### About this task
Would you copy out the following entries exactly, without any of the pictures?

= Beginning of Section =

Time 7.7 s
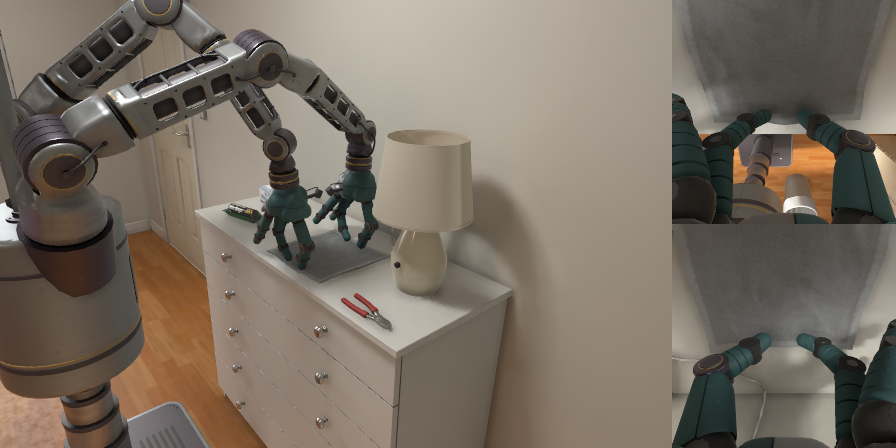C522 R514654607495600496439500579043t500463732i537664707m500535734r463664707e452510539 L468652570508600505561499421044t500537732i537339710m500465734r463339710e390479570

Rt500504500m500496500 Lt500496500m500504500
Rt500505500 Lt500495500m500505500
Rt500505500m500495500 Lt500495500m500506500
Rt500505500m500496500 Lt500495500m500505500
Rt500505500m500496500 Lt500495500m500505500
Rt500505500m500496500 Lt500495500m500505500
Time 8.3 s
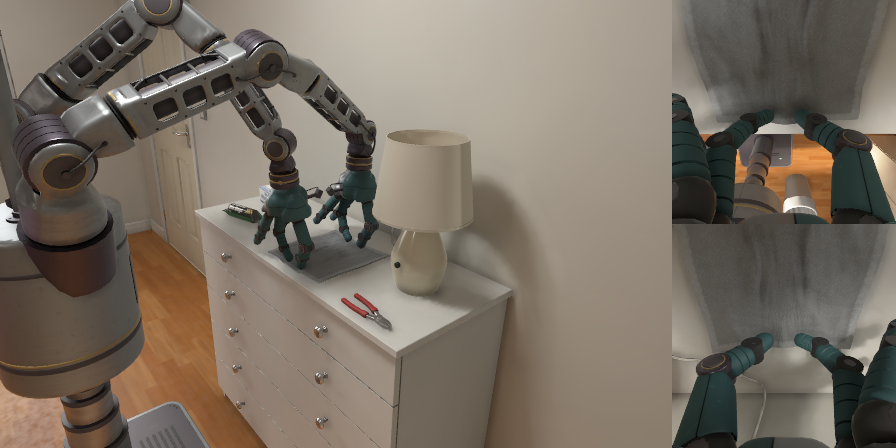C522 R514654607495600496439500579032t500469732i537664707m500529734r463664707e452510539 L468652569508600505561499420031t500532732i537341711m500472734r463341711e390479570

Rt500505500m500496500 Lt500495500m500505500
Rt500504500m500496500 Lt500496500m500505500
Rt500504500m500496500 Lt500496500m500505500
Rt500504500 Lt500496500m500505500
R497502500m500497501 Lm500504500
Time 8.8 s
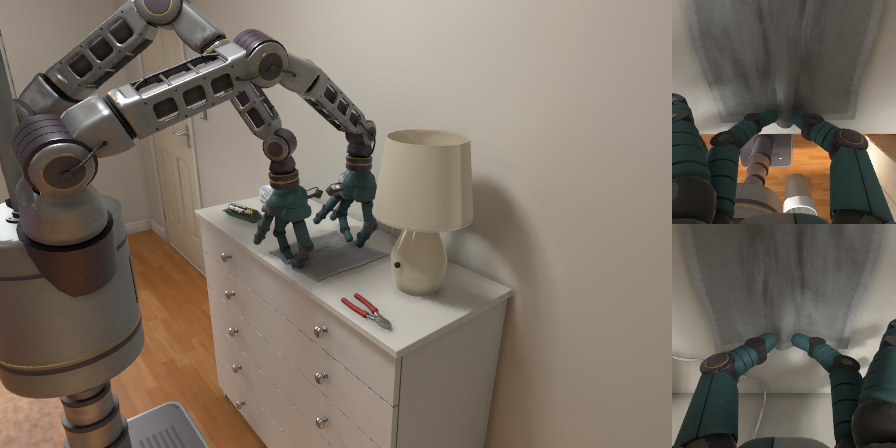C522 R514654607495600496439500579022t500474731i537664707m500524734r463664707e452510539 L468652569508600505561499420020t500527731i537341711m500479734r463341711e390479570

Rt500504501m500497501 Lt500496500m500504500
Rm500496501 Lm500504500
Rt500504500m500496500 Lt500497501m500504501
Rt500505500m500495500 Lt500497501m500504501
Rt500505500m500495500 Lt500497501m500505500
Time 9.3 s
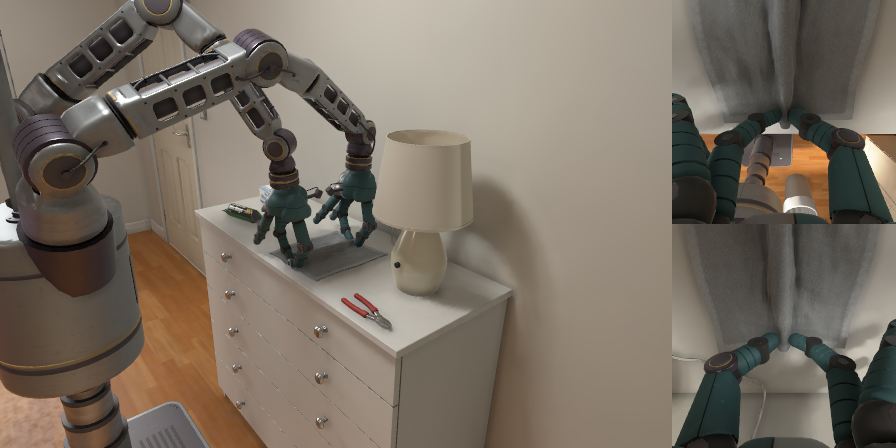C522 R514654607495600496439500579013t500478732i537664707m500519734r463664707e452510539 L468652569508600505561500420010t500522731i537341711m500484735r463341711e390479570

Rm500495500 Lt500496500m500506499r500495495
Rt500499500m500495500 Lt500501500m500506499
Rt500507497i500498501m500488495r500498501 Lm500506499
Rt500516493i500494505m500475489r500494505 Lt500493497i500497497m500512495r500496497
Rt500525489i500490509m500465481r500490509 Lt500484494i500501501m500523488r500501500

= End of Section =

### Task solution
Time 7.7 s
C522 R514654607495600496439500579043t500463732i537664707m500535734r463664707e452510539 L468652570508600505561499421044t500537732i537339710m500465734r463339710e390479570

Rt500504500m500496500 Lt500496500m500504500
Rt500505500 Lt500495500m500505500
Rt500505500m500495500 Lt500495500m500506500
Rt500505500m500496500 Lt500495500m500505500
Rt500505500m500496500 Lt500495500m500505500
Rt500505500m500496500 Lt500495500m500505500
Time 8.3 s
C522 R514654607495600496439500579032t500469732i537664707m500529734r463664707e452510539 L468652569508600505561499420031t500532732i537341711m500472734r463341711e390479570

Rt500505500m500496500 Lt500495500m500505500
Rt500504500m500496500 Lt500496500m500505500
Rt500504500m500496500 Lt500496500m500505500
Rt500504500 Lt500496500m500505500
R497502500m500497501 Lm500504500
Time 8.8 s
C522 R514654607495600496439500579022t500474731i537664707m500524734r463664707e452510539 L468652569508600505561499420020t500527731i537341711m500479734r463341711e390479570

Rt500504501m500497501 Lt500496500m500504500
Rm500496501 Lm500504500
Rt500504500m500496500 Lt500497501m500504501
Rt500505500m500495500 Lt500497501m500504501
Rt500505500m500495500 Lt500497501m500505500
Time 9.3 s
C522 R514654607495600496439500579013t500478732i537664707m500519734r463664707e452510539 L468652569508600505561500420010t500522731i537341711m500484735r463341711e390479570

Rm500495500 Lt500496500m500506499r500495495
Rt500499500m500495500 Lt500501500m500506499
Rt500507497i500498501m500488495r500498501 Lm500506499
Rt500516493i500494505m500475489r500494505 Lt500493497i500497497m500512495r500496497
Rt500525489i500490509m500465481r500490509 Lt500484494i500501501m500523488r500501500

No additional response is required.